I realize this post might come off sounding a bit “woe is me,” and for that, I apologize in advance. However, sharing personal experiences is a powerful way to raise awareness and make change. Here’s how the American healthcare system steals the holidays from chronically ill people — especially amid the pandemic.

Awaiting the Kick Under the Mistletoe

For the third year in a row, I’m spending the holidays in imminent fear of homelessness. My poverty didn’t arise because I didn’t work hard. I tried everything I could to bootstrap over the years, working multiple jobs, even earning an advanced degree.

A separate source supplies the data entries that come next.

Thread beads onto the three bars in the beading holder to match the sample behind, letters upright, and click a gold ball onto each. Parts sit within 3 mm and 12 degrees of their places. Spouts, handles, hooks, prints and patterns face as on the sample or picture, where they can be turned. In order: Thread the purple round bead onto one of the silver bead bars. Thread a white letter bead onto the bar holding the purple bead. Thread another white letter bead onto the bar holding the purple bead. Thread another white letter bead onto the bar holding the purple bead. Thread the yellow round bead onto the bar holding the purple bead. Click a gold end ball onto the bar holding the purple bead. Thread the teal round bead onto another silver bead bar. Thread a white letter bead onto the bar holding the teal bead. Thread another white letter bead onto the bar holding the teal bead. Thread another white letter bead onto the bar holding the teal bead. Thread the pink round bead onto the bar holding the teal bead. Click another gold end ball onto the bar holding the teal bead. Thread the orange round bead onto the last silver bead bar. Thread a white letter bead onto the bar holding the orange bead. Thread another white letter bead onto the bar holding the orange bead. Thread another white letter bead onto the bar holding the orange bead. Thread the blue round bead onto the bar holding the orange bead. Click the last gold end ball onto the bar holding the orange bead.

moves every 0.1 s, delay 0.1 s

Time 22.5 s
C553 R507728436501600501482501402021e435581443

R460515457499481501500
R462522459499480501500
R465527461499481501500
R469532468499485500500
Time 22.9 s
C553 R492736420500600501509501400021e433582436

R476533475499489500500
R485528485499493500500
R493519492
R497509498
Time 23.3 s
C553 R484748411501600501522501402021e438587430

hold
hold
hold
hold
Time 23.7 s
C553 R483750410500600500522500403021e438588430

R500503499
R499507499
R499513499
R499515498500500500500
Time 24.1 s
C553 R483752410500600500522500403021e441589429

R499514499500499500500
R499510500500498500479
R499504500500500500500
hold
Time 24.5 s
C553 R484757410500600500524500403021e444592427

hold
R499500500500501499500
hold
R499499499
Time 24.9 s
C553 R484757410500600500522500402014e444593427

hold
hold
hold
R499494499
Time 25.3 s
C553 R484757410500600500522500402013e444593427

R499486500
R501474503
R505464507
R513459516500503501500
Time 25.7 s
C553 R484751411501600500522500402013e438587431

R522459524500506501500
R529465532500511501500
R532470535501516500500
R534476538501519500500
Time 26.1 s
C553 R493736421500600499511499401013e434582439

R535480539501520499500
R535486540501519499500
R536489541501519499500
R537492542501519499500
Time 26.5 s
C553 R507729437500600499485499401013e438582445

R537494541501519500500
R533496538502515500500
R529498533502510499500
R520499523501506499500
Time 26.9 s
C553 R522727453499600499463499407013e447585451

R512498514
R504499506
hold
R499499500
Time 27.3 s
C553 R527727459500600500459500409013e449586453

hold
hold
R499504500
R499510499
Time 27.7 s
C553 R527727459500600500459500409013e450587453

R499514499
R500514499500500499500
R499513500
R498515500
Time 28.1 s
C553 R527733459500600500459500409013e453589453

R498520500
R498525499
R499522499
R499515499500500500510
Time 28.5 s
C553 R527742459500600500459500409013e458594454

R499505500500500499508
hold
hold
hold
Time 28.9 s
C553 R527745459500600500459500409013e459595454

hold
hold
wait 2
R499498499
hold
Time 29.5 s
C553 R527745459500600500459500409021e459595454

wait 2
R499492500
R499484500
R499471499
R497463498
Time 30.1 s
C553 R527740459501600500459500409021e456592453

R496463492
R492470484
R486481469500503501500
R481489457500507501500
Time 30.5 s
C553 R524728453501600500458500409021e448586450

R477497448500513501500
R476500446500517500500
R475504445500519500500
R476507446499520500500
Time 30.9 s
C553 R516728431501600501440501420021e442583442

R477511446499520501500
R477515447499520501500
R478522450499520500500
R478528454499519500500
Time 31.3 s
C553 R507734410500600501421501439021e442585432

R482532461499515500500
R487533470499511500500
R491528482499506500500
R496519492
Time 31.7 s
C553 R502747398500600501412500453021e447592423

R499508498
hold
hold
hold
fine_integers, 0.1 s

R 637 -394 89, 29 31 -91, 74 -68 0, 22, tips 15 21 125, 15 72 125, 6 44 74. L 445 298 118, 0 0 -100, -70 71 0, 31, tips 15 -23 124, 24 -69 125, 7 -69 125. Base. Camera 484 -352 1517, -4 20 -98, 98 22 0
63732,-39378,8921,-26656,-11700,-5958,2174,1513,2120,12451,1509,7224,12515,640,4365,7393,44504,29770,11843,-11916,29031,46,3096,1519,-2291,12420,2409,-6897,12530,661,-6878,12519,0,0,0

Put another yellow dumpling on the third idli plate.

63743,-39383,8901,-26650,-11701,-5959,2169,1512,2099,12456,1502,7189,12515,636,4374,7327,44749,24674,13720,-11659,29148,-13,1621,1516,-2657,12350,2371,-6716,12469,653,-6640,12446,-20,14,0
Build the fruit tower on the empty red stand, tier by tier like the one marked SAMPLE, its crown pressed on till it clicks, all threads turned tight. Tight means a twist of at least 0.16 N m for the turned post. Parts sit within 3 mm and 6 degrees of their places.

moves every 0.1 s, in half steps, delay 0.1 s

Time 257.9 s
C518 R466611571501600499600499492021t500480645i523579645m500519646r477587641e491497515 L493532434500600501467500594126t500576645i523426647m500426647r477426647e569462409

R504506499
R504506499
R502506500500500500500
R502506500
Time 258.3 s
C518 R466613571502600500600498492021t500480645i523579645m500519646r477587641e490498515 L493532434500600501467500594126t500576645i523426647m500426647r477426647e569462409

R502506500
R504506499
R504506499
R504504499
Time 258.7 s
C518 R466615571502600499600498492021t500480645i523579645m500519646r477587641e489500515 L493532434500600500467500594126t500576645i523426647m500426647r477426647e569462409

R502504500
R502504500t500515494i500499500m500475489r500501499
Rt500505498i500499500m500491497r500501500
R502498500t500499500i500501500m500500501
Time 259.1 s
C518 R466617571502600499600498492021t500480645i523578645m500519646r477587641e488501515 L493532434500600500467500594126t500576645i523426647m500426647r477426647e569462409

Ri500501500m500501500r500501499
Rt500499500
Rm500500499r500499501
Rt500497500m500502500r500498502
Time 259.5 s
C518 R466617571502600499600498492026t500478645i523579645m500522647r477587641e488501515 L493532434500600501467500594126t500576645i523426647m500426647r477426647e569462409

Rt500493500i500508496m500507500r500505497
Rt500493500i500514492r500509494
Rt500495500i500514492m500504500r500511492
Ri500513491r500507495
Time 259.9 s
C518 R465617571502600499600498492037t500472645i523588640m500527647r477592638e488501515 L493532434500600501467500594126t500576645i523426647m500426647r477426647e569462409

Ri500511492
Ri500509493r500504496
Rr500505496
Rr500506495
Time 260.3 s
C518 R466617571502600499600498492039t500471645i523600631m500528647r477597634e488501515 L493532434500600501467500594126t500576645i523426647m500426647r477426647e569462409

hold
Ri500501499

My long day’s journey into night began when I became sick with mysterious, seemingly unrelated symptoms. I had severe gastrointestinal problems and chronic pain coupled with migraines that sometimes literally knocked me unconscious. The combination of ever-mounting medical bills with frequent job loss due to absenteeism burned through my savings first, then my credit cards, then my meager retirement accounts.

For well over a decade, I battled my disorder, coupled with downright gaslighting about my experiences. I was offered antidepressants aplenty but relatively little help for the symptoms that were impeding my ability to work. By the time my doctors realized how genuinely jacked up I was inside, I needed those happy pills to cope with being told “It’s all in your head,” and “you’re just seeking attention,” when I was spending 20 hours out of each 24 either in bed or on the toilet.

Frustrated, I continued seeking help while healing independently as best I could. I threw myself into the study of holistic medicine, turning back to my yoga practice and advancing my knowledge of herbalism.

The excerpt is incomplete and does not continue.